Through data, diners nevertheless were speaking up for the often slow- cooked beef cut and are now being heard, Tenczar says, explaining that each of Sonny’s franchises is required to maintain a so-called tech stack that analyzes every transaction from the point of sale. A deep analysis of anonymized transactions can differentiate between long-time customers and newcomers, further enabling Sonny’s to convert the latter into the former.
While most of the daily transactions are still from unidentified guests at Sonny’s, with enough data to analyze, patterns can be quickly established, revealing the popularity of each selection and what price can be sustained.
Brisket is being demanded by customers old and new, and Tenczar assures there’ll be heaps of certified Angus beef across the board. And he’ll be monitoring the data to see what else is becoming increasingly popular or is out of vogue.
The data is also critical in helping Sonny’s marketing team see which campaigns work and which don’t. Today’s restaurant marketing requires highly-targeted advertising to ensure that guests receive a message that speaks specifically to them, and not just a general promotion that ends up in their spam folder.
“It’s why we require our franchises to hook into this technology,” he says. “Barbecue is very competitive; you can’t get by just on serving the best food—which we think we do.”
Service at both ends
That said, there’s no substitute for good service and good food, but even that must be monitored by complex metrics.
The restaurant industry is changing, Tenczar says, envisioning that over the next decade, establishments will lean heavily toward being either experiential or external. By experiential, he means a sit-down operation, such as Sonny’s, where customers look forward to coming in with family and friends, sitting around a table or at a bar, and enjoying the entire experience that, in this case, may include drinking a beer or Sonny’s signature Sweet Tea, while enjoying the sound of country music.
But Sonny’s can’t neglect the external, Tenczar quickly reminds. He’s seen how multiple restaurant chains have prospered by hastening the takeout and delivery process with online tools. He points out that the ever innovative Amazon has bought Whole Foods, and with its delivery service that already competes with UberEATS, it’s likely to score bigtime.
Casual restaurants, Sonny’s being among them, had better be vigorous in the face of such competition and industry evolvement, says Tenczar. Credentialed in business as well as technology, he seems well-versed in the mission.

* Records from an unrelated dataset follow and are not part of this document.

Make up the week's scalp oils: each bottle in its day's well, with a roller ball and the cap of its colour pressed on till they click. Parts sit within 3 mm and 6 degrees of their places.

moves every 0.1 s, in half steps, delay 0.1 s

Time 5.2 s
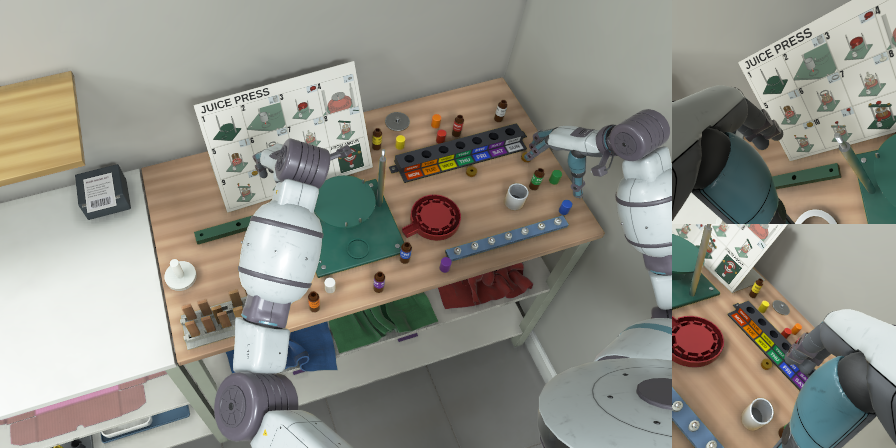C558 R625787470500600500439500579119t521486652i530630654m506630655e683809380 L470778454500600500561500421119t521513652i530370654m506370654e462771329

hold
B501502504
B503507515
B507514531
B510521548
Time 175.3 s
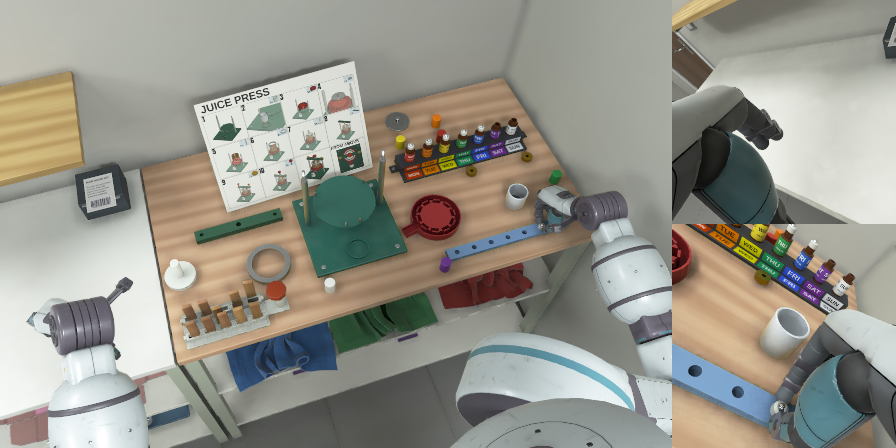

Undaunted by early failure
A Connecticut native, Tenczar graduated from the University of Florida in 1990 with degrees in telecommunications and computer science. A risk-taker at a young age, he opened a post-production studio that failed but still provided lessons for success.
“Ten years after my undergrad, I went for my MBA to learn why my business failed,” says Tenczar, who completed his graduate work at Rollins College in Winter Park, Florida. Having completed the program in 2000, he could pick and choose his opportunities, eventually serving as chief information officer from 2008 to 2014 at Hard Rock International in Orlando, where he led the global implementation of Micros’ Simphony, as well as a loyalty program that now spans all restaurants and hotels in 63 countries, using 13 different point of sale systems.
He also helped bring to market the multimillion dollar initiative, Hard Rock Interactive, that uses various forms of guest-facing touch-screen technology and was credited with a 5 percent increase in repeat business because of that approach.
This resume made him a natural fit when Sonny’s was looking for a tech wiz with business training and a creative mindset to help lead the company into the 21st century. Tenczar is one who isn’t shy about stressing the importance of mixing all those attributes.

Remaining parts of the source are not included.